Entendons les vrais fédéralistes : ceux qui ne réduisent pas le fédéralisme à une sorte d'européisme frénétique, à un activisme brouillon tendant à fondre de force nos communautés et nos patries dans un Super-Etat grotesque et inconcevable ; mais bien ceux qui entendent au contraire mener à bien, en même temps, l'entreprise européenne et une profonde réforme de nos institutions poilitiques, économiques et sociales, c'est-à-dire ceux qui ne séparent pas la nécessaire construction de l'Europe de la non moins nécessaire édification d'une société plus juste, plus libre, du dépassement d'une démocratie bourgeoise incapable sans vigoureuse transformation de s'opposer valablement à la finance internationale.
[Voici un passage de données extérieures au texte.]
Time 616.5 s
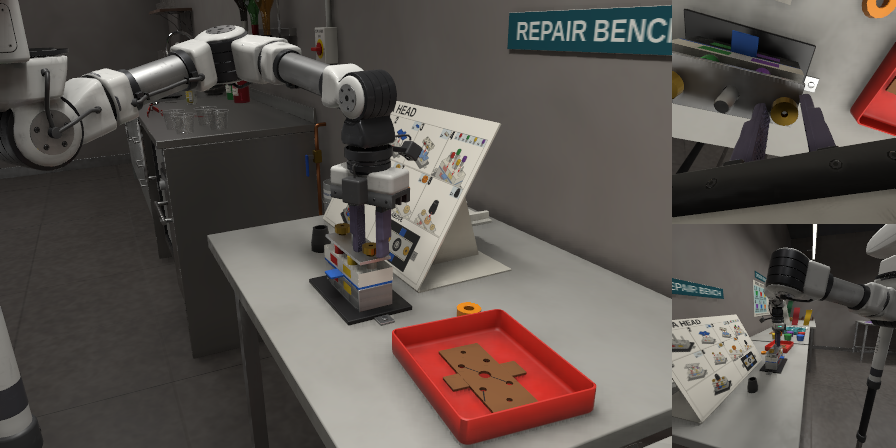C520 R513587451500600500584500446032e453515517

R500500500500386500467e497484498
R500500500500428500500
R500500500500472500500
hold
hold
Car il existait une équivoque. On a trop souvent, dans la grande presse et ailleurs réduit le débat européen à une querelle entre "fonctionnalistes" - qui veulent organiser l'Europe par petits bouts plus ou moins saugrenus - et pseudo-fédéralistes partisans du Super-Etat européen. Rien n'est plus faux. Les européistes à tout prix font de l'Europe un caprice de la géographie ; ils s'imaginent pouvoir "faire l'Europe" à coup de décrets jacobins et de simplifications mutilatrices ; ils n'ont aucune idée de la diversité des moeurs, de la spécificité des cultures ; pour eux toute tradition est préjugé, vieillerie, empêchement a broyer ; ils se sont fabriqué une fois pour toute une explication définitive du monde et de la société à coup de slogans faciles, de rabâchages sur l'histoire "en marche" et de géométrie politique. Ce qui démontre qu'ils ne sont pas, n'ont jamais été et ne seront jamais des fédéralistes, mais tout au plus des imbéciles. En effet, ou bien leur plan unificateur réussit (ce qui est heureusement improbable) ; alors la force réelle de l'Europe - ses libertés, ses diversités, ses communautés, ses patries, toute cette tension vitale et créatrice qui en fait la maîtresse et l'éducatrice du monde - se désagrège, le Super-Etat continental ne pouvant être qu'un colosse aux pieds d'argile. Ou bien ce plan échoue ; mais le mal est fait, les populations européennes, déjà trop sensibles aux suggestions du nationalisme (comme on ne le voit que trop en ce moment) se détournent d'une Europe qui ne peut dans ces conditions leur apparaître que comme la négation ou le viol de leurs patries : les excités sont toujours les meilleurs agents recruteurs des excités de l'autre bord. Imbéciles donc ou complices.

Max Richard, Fédération, 1952.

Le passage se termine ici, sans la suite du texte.